Le secteur de l’immobilier commercial en augmentation

Les taux d’urbanisation des villes devraient continuer de croître; les loyers pour les stocks industriels aux bons endroits et avec les meilleures spécifications verront également une augmentation supplémentaire. L’offre de nouveaux espaces est largement inférieure de 30% à son pic post-récession, tandis que la demande au cours des deux dernières années a été supérieure de 40% à la moyenne à long terme. Cette inadéquation a vu le développement s’accélérer, bien que plus de 80% des réalisations en 2017 aient été motivées par une activité de prélocation, les occupants s’étant engagés à moderniser leurs installations pour les rendre plus efficaces.

La valeur comparative et les perspectives de croissance se retrouvent également dans le secteur industriel multi-location à travers l’Europe continentale.

Au Royaume-Uni, l’intérêt considérable des investisseurs pour ce sous-secteur a entraîné une évolution des prix vers une prime par rapport à la logistique des Big Box. En Europe, il reste en moyenne une bonne remise de 150 points de base pour les lotissements urbains. Reflétant une forte demande d’espace en centre-ville, les niveaux de location ont surpassé davantage d’actifs logistiques régionaux, augmentant de 3% par an au cours des trois dernières années. Les loyers principaux représentent une augmentation de 35 %.

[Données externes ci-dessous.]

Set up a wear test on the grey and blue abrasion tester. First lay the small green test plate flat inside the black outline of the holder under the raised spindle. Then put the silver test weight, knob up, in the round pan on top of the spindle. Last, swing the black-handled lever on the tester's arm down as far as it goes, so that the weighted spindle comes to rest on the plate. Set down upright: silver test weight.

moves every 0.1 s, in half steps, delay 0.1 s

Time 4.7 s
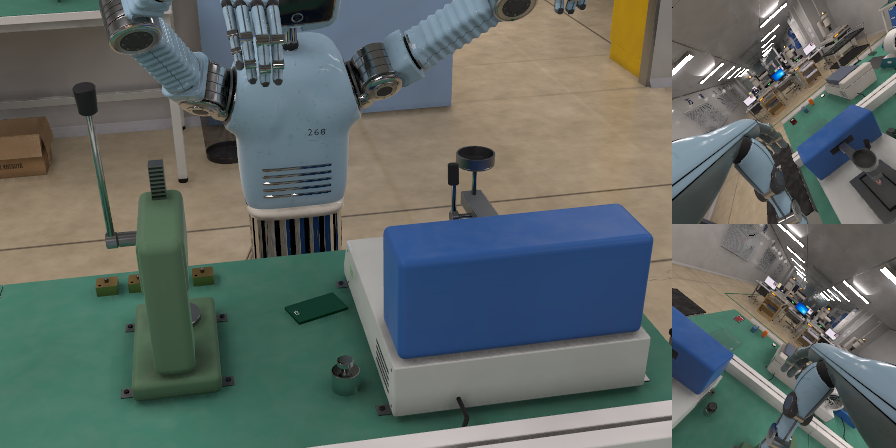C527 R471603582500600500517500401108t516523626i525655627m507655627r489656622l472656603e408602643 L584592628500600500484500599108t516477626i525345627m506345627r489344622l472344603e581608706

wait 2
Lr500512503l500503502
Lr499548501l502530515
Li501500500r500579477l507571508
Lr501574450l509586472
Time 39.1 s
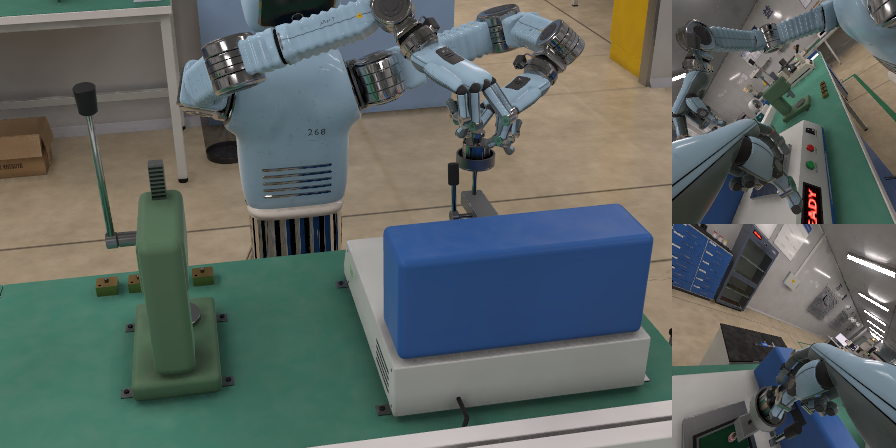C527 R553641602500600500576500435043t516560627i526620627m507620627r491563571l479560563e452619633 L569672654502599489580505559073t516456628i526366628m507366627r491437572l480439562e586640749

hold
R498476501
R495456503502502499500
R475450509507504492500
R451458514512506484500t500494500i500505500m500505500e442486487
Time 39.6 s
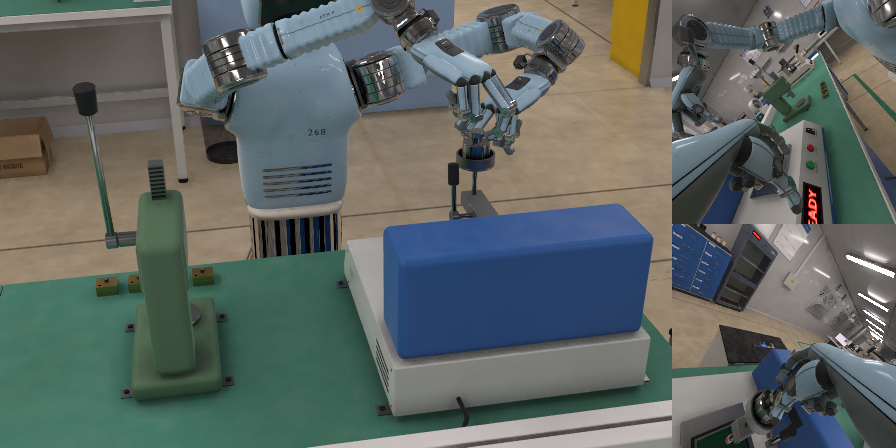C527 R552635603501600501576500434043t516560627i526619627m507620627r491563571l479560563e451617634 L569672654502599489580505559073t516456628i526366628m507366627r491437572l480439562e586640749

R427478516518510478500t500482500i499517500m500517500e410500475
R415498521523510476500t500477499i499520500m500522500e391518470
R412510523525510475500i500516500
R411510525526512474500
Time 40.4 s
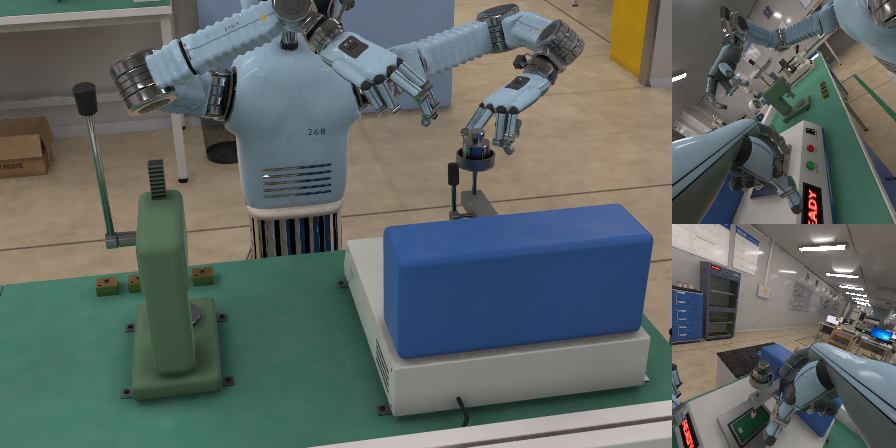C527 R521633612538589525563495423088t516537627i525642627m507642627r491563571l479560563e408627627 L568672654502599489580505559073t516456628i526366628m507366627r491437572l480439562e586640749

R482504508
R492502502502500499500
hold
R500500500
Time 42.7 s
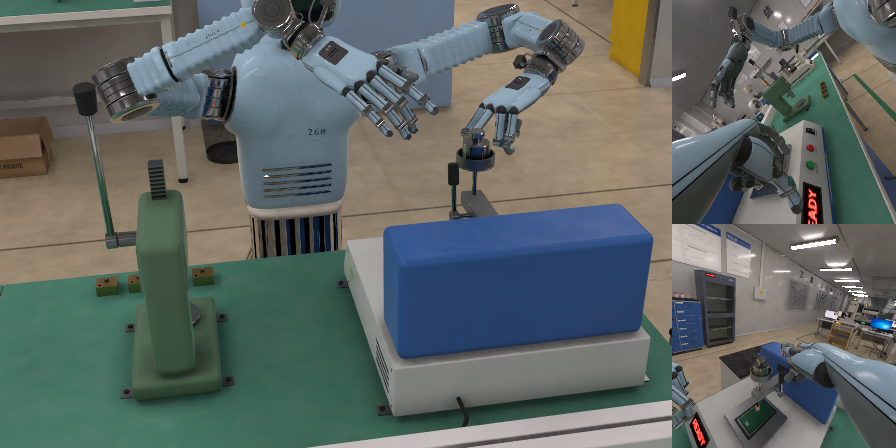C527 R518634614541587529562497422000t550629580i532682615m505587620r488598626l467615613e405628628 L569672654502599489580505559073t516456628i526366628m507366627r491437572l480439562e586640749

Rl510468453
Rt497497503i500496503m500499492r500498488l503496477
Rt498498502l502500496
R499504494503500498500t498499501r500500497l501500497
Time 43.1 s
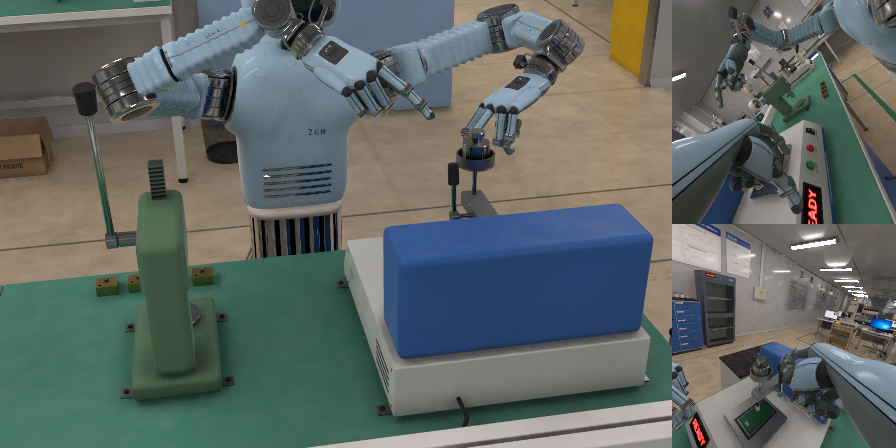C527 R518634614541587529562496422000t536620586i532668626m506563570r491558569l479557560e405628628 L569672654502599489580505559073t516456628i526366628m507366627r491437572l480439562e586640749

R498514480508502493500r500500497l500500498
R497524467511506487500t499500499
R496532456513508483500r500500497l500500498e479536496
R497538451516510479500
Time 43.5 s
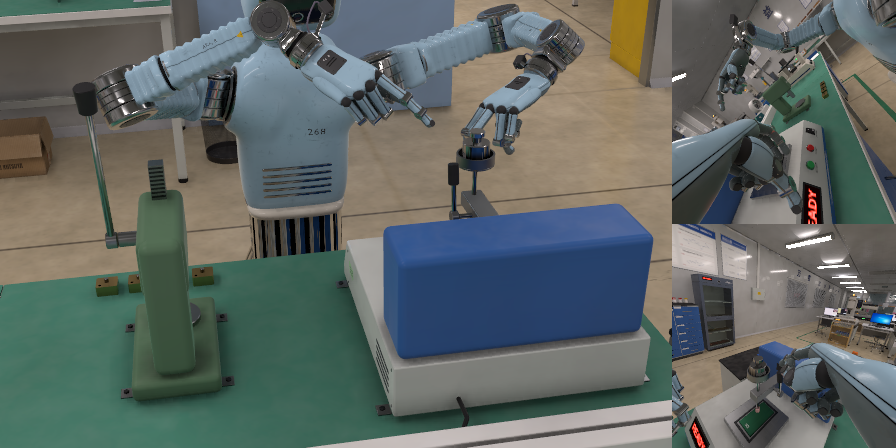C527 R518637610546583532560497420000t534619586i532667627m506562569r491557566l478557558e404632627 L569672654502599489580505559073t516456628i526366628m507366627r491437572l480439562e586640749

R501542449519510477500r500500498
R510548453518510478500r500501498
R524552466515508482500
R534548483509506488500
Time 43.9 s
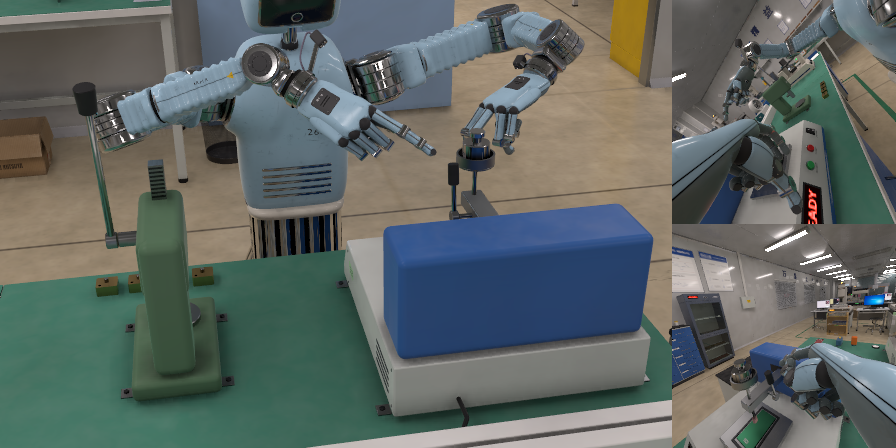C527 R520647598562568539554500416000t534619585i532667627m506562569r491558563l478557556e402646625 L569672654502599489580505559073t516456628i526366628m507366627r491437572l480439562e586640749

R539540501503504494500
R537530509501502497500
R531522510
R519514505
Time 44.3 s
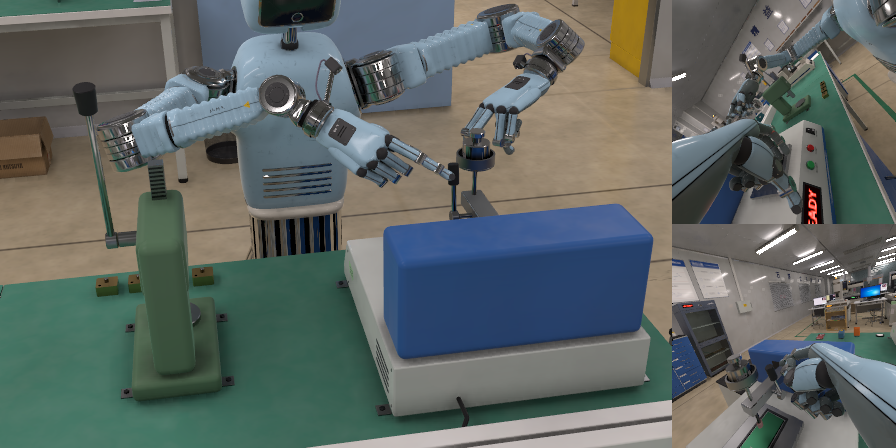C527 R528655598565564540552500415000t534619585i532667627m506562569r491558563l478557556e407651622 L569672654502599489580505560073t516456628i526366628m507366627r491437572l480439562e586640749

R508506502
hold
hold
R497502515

Il est à noter qu’étant donné que les investisseurs se concentrent de plus en plus sur le revenu en tant que principale composante des rendements immobiliers à long terme, les marchés qui équilibrent le rendement, le potentiel de croissance et la volatilité offrent de plus grandes possibilités de cibler des actifs sûrs et générateurs de revenus. Même dans les principaux quartiers d’affaires centraux comme Paris, les taux d’inoccupation sont exceptionnellement bas, ce qui permet aux investisseurs de prendre un risque mesuré de location ou d’investissement pour obtenir des rendements plus élevés ajustés au risque.

Les marchés nordiques comme Utrecht, Bruxelles et Luxembourg offrent une des meilleures valeurs avec un risque de baisse limité. Le manque de nouveaux approvisionnements dans les villes allemandes signifie qu’elles offrent actuellement un potentiel de croissance moyen à élevé. Par comparaison, les villes allemandes avec des taux de d’inoccupation record comme Berlin et Munich offrent certains des meilleurs potentiels de croissance des revenus.